A buddy of mine recently picked up one of those table hockey games (where you slide the players back & forth and twist the handles to spin them to hit the puck) dirt cheap and is rebuilding the thing almost from scratch. He has gutted the thing and is only planning on using the most basic componants and replacing/upgrading everything else. Now he has hit a bit of a snag. Neither he, nor I, are terribly good with electronics and while the game had a scoreboard built in that he is going to use, he wants to add a countdown clock and is not sure what he needs or how he needs to put it together. Here is what he is looking for:
I need a clock for the score board, that simply put will start at a pre-determined time say 5 min. then count down to 0.
when the clock hits 0 it needs to turn on a light and keep it lit, the reset to 5min, count down to 0 again
light a second light, then count down one final time to 0, signal a sound and a light and stop.
then have the ability to reset and start the whole process over again.
would like the ability to choose how long each period is, if at all possible.... as 5 might be to long.
recap:
Start button
count down from 5 *signal light*
count down from 5 *signal light*
count down from 5 *signal light AND horn/sound*
Reset
I also require a simple chip for the goal lights that will place a delay on a led light where when signaled it will light up for about 3 seconds and then turn off.
Any tips, tricks, advice, diagrams, ect... would be greatly appreciated.
Microcontroller, possibly with a separate real-time clock module to handle the timing... Driving a timer display either directly or through an LED driver.
Or you could do it the old-fashioned way: use a 555 timer chip to generate a 1Hz waveform, use it to feed decade counters and/or BCD counters paired with 7-segment LCD drivers... Throw in some one-shots to handle the signal lights and sounds...
---GEC (三面図流の初段)
There are no rats.
The skulls eat them.
It doesn't sound particularly difficult (using one or more microcontrollers). But I am unavailable for new projects for the next three weeks. If the matter is still open by then, you may want to contact/PM me.
Sparky wrote:There is one time missing from the list, how long to keep the Light on, before starting the new 5 min count down.
Or do they want the light on time to be included in the first x units of time during the next 5 minute count down.
The idea is that each light would stay on until the whole thing reset. So the timer starts at five minutes gets to zero and the first light goes on and stays on. The clock counts down again to zero and the second light goes on and stays on (so two lights are now on). Then the clock counts down one final time and when it hits zero the last light goes on and an audio chip is triggered to make an airhorn-esque sound.
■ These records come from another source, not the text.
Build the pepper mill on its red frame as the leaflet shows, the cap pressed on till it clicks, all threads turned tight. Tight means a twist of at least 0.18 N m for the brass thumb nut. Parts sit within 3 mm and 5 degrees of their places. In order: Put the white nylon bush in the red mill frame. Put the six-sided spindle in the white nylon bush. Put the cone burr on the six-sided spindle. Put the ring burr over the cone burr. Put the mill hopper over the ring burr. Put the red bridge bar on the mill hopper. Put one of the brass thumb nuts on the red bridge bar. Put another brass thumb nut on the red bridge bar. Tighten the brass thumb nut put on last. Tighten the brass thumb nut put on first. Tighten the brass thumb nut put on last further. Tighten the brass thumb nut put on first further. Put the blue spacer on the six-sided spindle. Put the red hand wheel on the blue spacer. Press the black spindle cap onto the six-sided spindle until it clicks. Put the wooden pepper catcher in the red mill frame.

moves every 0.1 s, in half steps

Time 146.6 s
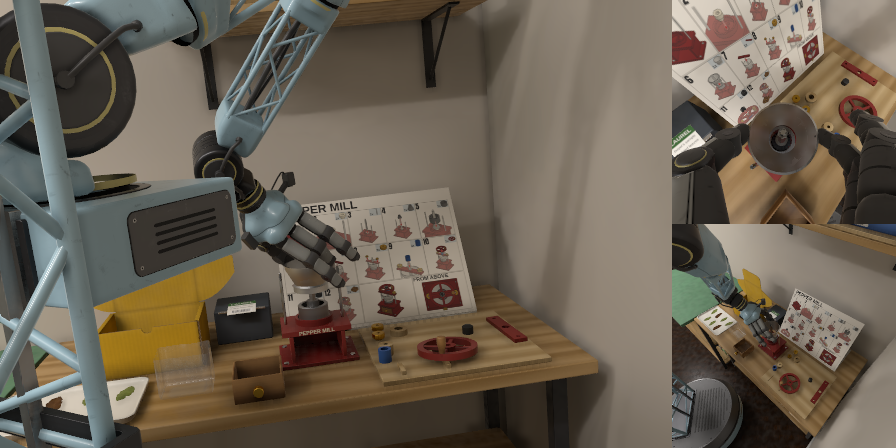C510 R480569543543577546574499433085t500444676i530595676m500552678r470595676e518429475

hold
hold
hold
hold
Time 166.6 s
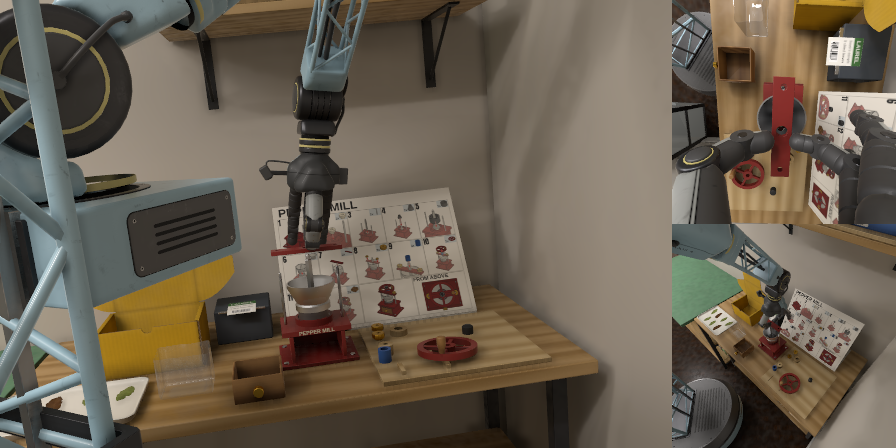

I'm not sure if he wants the lights to just stay on until he manually resets the system or if they would just all stay on for something like thirty seconds and then auto-reset.
Another quick question, power for the unit will be AC or batteries? Does he want the signal lights to be light bulbs (AC night light size or the chandelier size bulbs) or LEDs.
Sparky wrote:Another quick question, power for the unit will be AC or batteries? Does he want the signal lights to be light bulbs (AC night light size or the chandelier size bulbs) or LEDs.
He is intending to use LEDs and likes the idea of batteries to make it nice and clean and able to move around wherever without looking for a plug.
That's great it can be done pretty easily in a microcontroller or with a 4541 clocking a 4017. I'll have to think about how to stall the 4017 after the final light is reached. And a way to turn on the horn circuit (the on signal from the 4017 would leave a horn going for good).
The mircorcontroller would be minimal chips and handle the goal lighting as well.
If you want to get nuts and do it in CMOS, you'd be using binary 7 segment displays and you can employ the the 4078 8 input NOR gate chip inhibit the count at zero. You'll have to get the CMOS Cookbook and figure it out for yourself. The 4078 has a pin that goes high only when all 8 inputs go low which only happens at binary zero. You'd employ some binary counters for the 7 segment displays and a counter like the 555 to drive the whole thing. I did a countdown two digit clock in CMOS for a M41a pulse rifle. It was challenging for me. It started at 99, counted down with the trigger and stopped at zero until you took out the clip and slapped it back up to reset at 99.
It'd be so much easier to get a Parallax BS2 and the programming booklet and the little board that loads the program in the chip. That'll be a challenge too, but a more manageable one. Don't do CMOS unless you're a glutton for punishment, you could succeed but you'd prolly fail a few times first.